While the main focus of Snarl is extracting code from documentation, sometimes you want to go in the other direction. Snarl supports an include directive that will include the content of another file in the current document. The include directive is written as an HTML comment:

<!-- include <path> [--escape-html] [--verbatim] -->

A simple example might look like:

<!-- include anotherfile.md -->

By default, the file contents will be processed as if they were part of the existing document. That means that your included file may itself contain Snarl directives. This isn’t always the behavior that you want, so there are a couple of options available that modify the behavior of include.

In order to embed Snarl samples in this post, I am using the HTML <pre> element to wrap the sample text, which I am including in this document via the include directive. I don’t want to interpret Snarl directives in these included files. The --verbatim (or -v) option will include the literal content of the named file without looking for Snarl directives.

An unfortunate side effect of using the <pre> element is that I have to escape any < characters that appear in the included content. The --escape-html (or -e) option performs the necessary HTML escaping on the included file so that it will display as intended.

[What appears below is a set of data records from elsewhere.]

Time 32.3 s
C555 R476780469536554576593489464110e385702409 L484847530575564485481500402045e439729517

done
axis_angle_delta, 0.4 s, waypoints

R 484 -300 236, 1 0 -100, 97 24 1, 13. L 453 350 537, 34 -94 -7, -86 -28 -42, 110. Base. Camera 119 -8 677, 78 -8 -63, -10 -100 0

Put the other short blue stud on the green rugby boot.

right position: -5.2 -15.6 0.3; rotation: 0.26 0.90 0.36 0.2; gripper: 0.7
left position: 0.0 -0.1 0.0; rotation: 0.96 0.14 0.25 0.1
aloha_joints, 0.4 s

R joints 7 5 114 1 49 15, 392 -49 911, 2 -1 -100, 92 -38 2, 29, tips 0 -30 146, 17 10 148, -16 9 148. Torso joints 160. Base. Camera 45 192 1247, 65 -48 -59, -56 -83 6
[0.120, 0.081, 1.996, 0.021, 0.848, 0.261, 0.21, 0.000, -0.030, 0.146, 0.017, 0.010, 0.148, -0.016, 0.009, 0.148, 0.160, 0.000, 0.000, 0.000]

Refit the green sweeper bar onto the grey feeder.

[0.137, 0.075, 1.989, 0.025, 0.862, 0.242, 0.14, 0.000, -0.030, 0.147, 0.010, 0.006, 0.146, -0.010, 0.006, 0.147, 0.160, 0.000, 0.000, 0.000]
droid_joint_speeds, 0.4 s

For example, the example Snarl source presented earlier in this document was included using the following syntax:

<!-- include hello.snarl.md -ve -->

To infinity and beyond

Being able to extract and verify code in technical articles is incredibly useful. There are other tools out there that will do something similar, but I’m happy with how Snarl operates. I will absolutely be using this going forward to avoid unfortunate errors in my blogs posts, and I hope others will find it useful as well.